Hace veinte años, un antiguo amigo me contó una historia que
había sufrido diez años atrás. Por entonces estaba enganchado a la heroína (sí,
queridos, había gente a la que le gustaba tanto la sensación que perdió el
miedo a la sangre, a la mierda y a la muerte) y para pagársela y tener para
vivir (si es que un heroinómano necesitaba algo más para vivir) hacía frecuentes
viajes al moro. Bajaba a Marruecos, compraba hachís y lo subía a España. Se
tragaba las bolas que le daban y en España, las expulsaba. Ganaba dinero y los
mismos que le compraban el hachís, le vendían el jaco. Hace veinte años, cuando
me contó esta historia, mi amigo estaba vivo (y con bastante buen aspecto, por
cierto), aunque si he de decir la verdad, ahora no lo sé.
Lo que me impresionó
de aquella historia (aparte de la naturalidad con la que hablaba de una
adicción que se había llevado por delante a tantos amigos suyos) fue su episodio
en una cárcel marroquí. Una de las veces que fue de viaje de negocios, los
propios camellos dieron el chivatazo a la policía y lo trincaron en la frontera. En comisaría le
dieron un laxante y esperaron delante de él a que hiciera efecto. Me contó que
tuvo suerte porque expulsó unas cuantas bellotas de hachís que sumaron unos
cien gramos, por lo que, según la ley dictaba por entonces, solo le
correspondía un mes de talego y no pasarse unos bonitos años perdiendo dientes
y pelo en una cárcel del país vecino. La
perspectiva de pasar un mes en una celda sin jaco no le entusiasmaba, claro,
más bien le tenía pavor, según me contó. Pero acabó bien, me dijo. Cuando
llegué a la cárcel, me senté en el váter y empezaron a sonar golpes secos en el
inodoro. Los moros, me dijo, se volvieron locos, decían: este viene cargado,
este trae lo más grande y metían las manos sin esperar a que acabara. Así que
al final, no me salió tan mal, me decía. Viví bien ese mes en el cárcel gracias
a lo que llevaba dentro. Eso sí, no se lo deseo a nadie, decía. No te imaginas
lo que es un talego marroquí.
Y no, no me lo imagino. Ni quiero.
Tengo muchas historias así: la del chico yonqui (el Negro) que
pedía en el semáforo enfrente de mi casa y nos entretenía con sus
conversaciones truculentas (y probablemente inventadas) y que un buen día dejó
de venir. La del compañero de mili de un amigo que tenía las dos lápidas de sus
hijos tatuadas en la espalda (el Malaguita). La del compañero de mus de taberna
que yendo borracho estuvo a punto de matar a un señor en un atropello y que,
más tarde, se estremecía pensando que podía habérselo llevando para adelante
mientras se tomaba otro whisky y se hacía otro canuto. La del chaval que me
atracó hace treinta años y del que se rumoreaba en el barrio que había violado
a otro chaval con doce años. Hay muchas. De verdad, muchas.

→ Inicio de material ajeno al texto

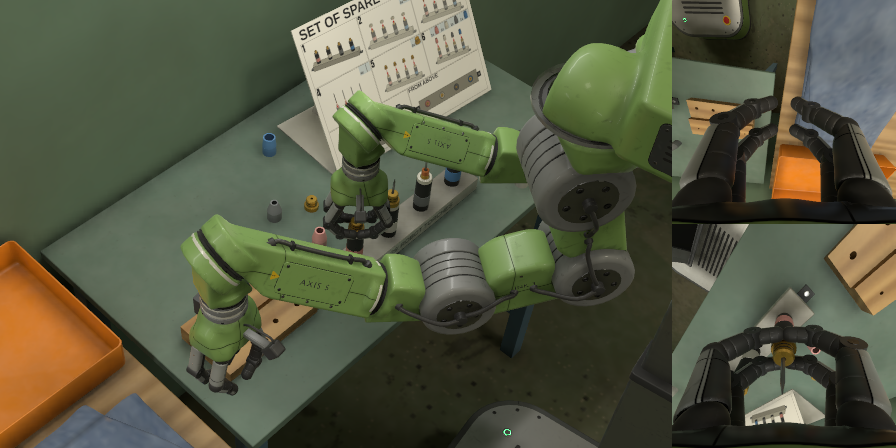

Todas forman parte del mundo en el que me crié y en el que
maduré. Un mundo hoy en día tan ajeno que incluso da pudor contarlo. Pero así
era. Todos los días iba con miedo al instituto. Todos. Me atracaron varias
veces de camino a clase. Y, a veces, nos poníamos chulos y decíamos que nones,
que si querían el reloj, pues a las malas y a hostias. Tomábamos cervezas de
litro cuando faltábamos a clase (no eran muchas veces, pero algunas sí, y eso
que todos en la pandilla del instituto éramos buenos estudiantes) y
filosofábamos. No percibíamos el barrio como un lugar especialmente amenazador
aunque lo fuera. Era nuestro territorio. En los descampados con jeringuillas
los nenes también jugaban al fútbol.
A veces me pregunto qué queda de todo eso dentro de mí,
sobre todo ahora que los quedamos de aquella pandilla de instituto vivimos en
barrios mejores y hemos conseguido coger el último viaje que había del ascensor social. Y tiendo a pensar que más de lo que me gustaría. Ahora que la
cultura me permite comportarme de forma socialmente aceptable en casi cualquier
situación, en el fondo, en el fondo de verdad, el chaval aquel, listo pero de
barrio, sigue estando ahí.
Tengo que dejarles ahora. Lacan me espera en la estantería y ya saben ustedes lo absorbente que puede llegar a ser su obra. Y más tarde tengo un curso de fotografía gastronómica. Estoy verdaderamente ocupado.